The cable element employs a similar modeling approach, but its constitutive relationship includes only a tensile stiffness term. When the unit is in a compressed state, the axial stiffness automatically resets to zero. This characteristic accurately reflects the unidirectional loading behavior of actual cables.

To obtain the initial equilibrium configuration of the catenary system under the combined effects of self-weight and pretension, the target configuration under dead load (TCUD) is introduced, in which the initial length of each element is incorporated into the static equilibrium equations as an additional unknown. By systematically assembling the matrices of all elements, the global incremental equilibrium equation of the catenary system can be derived:

$$\Delta {\mathit{F}}^{\mathrm{G}}={\mathit{K}}_{\mathrm{T}}^{\mathrm{G}}\Delta {\mathit{U}}_{\mathrm{C}}+{\mathit{K}}_{\mathrm{L}}^{\mathrm{G}}\Delta {\mathit{L}}_0.$$

(7)

where $\Delta {\mathit{F}}^{\mathrm{G}}$ represents the change in the overall unbalanced force of the catenary, while ${\mathit{K}}_{\mathrm{T}}^{\mathrm{G}}$ and ${\mathit{K}}_{\mathrm{L}}^{\mathrm{G}}$ denote the overall stiffness matrices related to the node displacement change $\Delta {\mathit{U}}_{\mathrm{C}}$ and the initial length adjustment $\Delta {\mathit{L}}_0$ of the element, respectively.

Due to the non-square nature of matrix $\left[{\mathit{K}}_{\mathrm{T}}^{\mathrm{G}} {\mathit{K}}_{\mathrm{L}}^{\mathrm{G}}\right]$, the system possesses an infinite number of solutions. To ensure the uniqueness of the static equilibrium solution, appropriate constraints must be introduced. Based on actual design parameters of the catenary, this study applies the following three types of constraints:

(1)

Vertical position constraints at suspension points along the contact wire to account for reserved sag;

(2)

Longitudinal direction constraints at each node to suppress undesirable longitudinal movement;

(3)

Tension constraints applied to the elastic suspension cable, messenger wire, and contact wire endpoints.

The application of the aforementioned boundary conditions and constraints is illustrated in Figure 1, which clearly shows the vertical position constraints at the suspension points of the contact wire, the longitudinal displacement constraints at each node, and the tension constraints at the endpoints of critical components. These three types of constraints work synergistically to reduce the dimensionality of the system stiffness matrix, thereby uniquely determining the initial equilibrium configuration of the catenary system under the combined effects of self-weight and pretension.

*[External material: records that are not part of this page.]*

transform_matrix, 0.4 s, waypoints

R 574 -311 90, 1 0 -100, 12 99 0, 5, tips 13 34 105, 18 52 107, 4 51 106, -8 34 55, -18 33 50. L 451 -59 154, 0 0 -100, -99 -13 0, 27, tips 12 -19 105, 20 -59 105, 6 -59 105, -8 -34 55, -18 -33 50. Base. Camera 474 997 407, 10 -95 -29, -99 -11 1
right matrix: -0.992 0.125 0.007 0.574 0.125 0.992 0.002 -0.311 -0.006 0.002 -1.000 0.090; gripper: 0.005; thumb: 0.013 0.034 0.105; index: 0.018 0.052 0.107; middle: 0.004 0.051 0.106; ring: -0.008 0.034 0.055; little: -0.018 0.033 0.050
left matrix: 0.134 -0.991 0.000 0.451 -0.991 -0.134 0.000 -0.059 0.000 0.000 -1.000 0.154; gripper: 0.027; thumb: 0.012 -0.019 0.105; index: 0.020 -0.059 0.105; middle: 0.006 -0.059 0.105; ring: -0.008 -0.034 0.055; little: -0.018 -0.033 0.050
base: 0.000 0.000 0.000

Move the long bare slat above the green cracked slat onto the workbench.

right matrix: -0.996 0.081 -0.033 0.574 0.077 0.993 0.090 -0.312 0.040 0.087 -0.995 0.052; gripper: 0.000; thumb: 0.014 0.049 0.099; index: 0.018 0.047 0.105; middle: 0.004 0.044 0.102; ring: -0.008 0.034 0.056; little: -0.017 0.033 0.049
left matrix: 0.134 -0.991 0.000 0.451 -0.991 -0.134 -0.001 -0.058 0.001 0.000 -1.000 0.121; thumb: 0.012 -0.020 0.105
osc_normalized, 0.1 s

It should be noted that the aforementioned boundary conditions and constraints are activated only during the initial equilibrium solution phase of the system. Their purpose is to ensure the uniqueness and physical plausibility of the static solution [21]. Once the configuration of the catenary system under its own weight and prestress is determined, these auxiliary constraints are immediately released. The system then regains its full dynamic degrees of freedom to proceed with subsequent dynamic response analysis.

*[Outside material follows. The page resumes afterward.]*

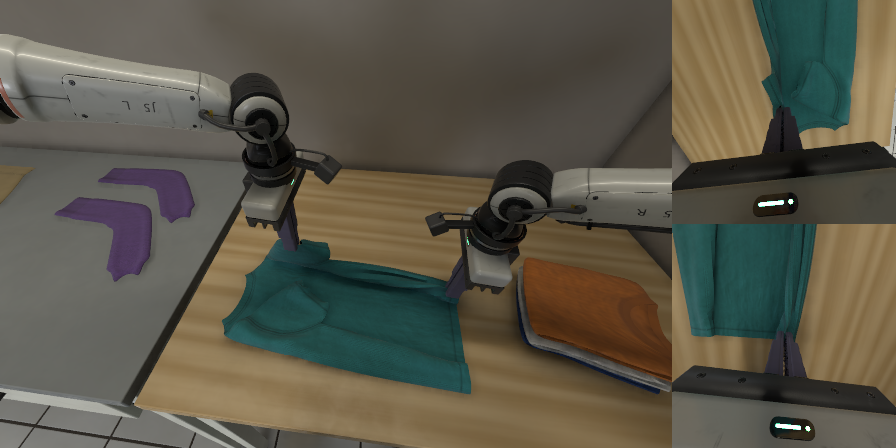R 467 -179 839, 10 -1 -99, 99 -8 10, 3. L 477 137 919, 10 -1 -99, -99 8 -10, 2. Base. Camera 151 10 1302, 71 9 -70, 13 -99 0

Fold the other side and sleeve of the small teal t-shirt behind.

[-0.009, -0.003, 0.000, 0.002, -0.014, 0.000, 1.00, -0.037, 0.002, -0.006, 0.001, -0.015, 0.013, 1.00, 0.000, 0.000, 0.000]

After obtaining the initial configuration, the consistent mass matrix ${\mathit{M}}_{\mathrm{C}}^{\mathrm{G}}$ and Rayleigh damping matrix ${\mathit{C}}_{\mathrm{C}}^{\mathrm{G}}$ are introduced to establish the complete dynamic equations for the catenary system [22]:

$$M_{\mathrm{C}}^{\mathrm{G}}{\ddot{U}}_{\mathrm{C}}\left(t\right)+C_{\mathrm{C}}^{\mathrm{G}}{\dot{U}}_{\mathrm{C}}\left(t\right)+K_{\mathrm{C}}^{\mathrm{G}}\left(t\right)U_{\mathrm{C}}\left(t\right)=F_{\mathrm{C}}^{\mathrm{G}}\left(t\right).$$

(8)

where $K_{\mathrm{C}}^{\mathrm{G}}$ represents the overall stiffness characteristics of the catenary system, while $C_{\mathrm{C}}^{\mathrm{G}}$ characterizes its energy dissipation mechanism. The system damping parameters are identified based on measured vibration data from typical catenary sections of China’s high-speed railways. The state vector $U_{\mathrm{C}}(t)$ fully encompasses the motion information of all system nodes, whereas the excitation vector $U_{\mathrm{C}}(t)$ integrates the effects of pantograph contact force and other external loads [23].

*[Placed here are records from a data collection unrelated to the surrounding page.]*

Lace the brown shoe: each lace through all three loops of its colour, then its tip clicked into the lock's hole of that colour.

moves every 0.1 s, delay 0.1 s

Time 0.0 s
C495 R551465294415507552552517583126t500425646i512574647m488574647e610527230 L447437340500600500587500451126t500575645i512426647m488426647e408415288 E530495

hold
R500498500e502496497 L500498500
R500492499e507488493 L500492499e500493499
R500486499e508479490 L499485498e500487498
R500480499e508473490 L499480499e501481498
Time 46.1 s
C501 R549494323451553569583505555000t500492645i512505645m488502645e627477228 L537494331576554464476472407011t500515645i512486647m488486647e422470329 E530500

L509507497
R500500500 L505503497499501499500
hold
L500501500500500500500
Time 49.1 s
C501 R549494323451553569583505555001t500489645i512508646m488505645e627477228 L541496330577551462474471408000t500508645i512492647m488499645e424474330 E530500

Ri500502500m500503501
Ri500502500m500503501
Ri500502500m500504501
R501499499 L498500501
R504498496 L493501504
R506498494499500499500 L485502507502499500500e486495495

2.2. Dynamic Model of the Pantograph

To accurately characterize the dynamic behavior of pantographs under high-speed operating conditions, this paper establishes a three-degree-of-freedom pantograph dynamics model based on linearized parameters [24,25]. This model employs a mass–spring–damper system to simulate the pantograph’s key dynamic characteristics. Its structural design is based on the physical configuration of the pantograph and its energy transfer pathways, effectively capturing the pantograph–catenary coupled vibration characteristics within the 0–20 Hz frequency range, covering the primary dynamic response frequency band of the pantograph–catenary system [26,27,28].

The model decomposes the pantograph system into three key dynamic components: the pantograph head ($m_1$), the upper frame ($m_2$), and the lower frame ($m_3$). Dynamic coupling between subsystems is achieved through linear springs ($k_1,k_2,k_3$) representing structural stiffness and linear dampers ($c_1,c_2,c_3$) representing energy dissipation, forming a complete series vibration system [29].

It should be noted that the three-degree-of-freedom reduced mass model established in this paper is a standard modeling approach widely adopted in the study of pantograph–catenary system dynamics [13,14,30,31]. The mass, stiffness, and damping parameters in the model are directly measured and provided by pantograph manufacturers based on physical bench tests. For analyzing pantograph–catenary coupling characteristics within the target speed range of this study (200–220 km/h), the applicability and accuracy of this model have been fully validated using measured data in Section 3.

2.3. Pantograph–Catenary Coupling and Numerical Solution

To accurately describe the dynamic contact behavior between the contact strips and contact wire, this paper employs a contact force modeling method based on the penalty function approach [32,33,34]. The contact force $F_c$ at the interface can be derived based on the penetration displacement between the two contacting bodies.

$$F_c=\left\{\begin{array}{l}{k}_s\cdot \delta \hspace{1em}\delta >0\hfill \\ 0\hspace{1em}\hspace{1em} \delta \le 0 \hfill \end{array}\right..$$

(9)

where $k_s$ represents the contact stiffness, and the relative penetration $\delta$ is defined as the change in the normal distance between the contact strips and the contact wire at the point of contact.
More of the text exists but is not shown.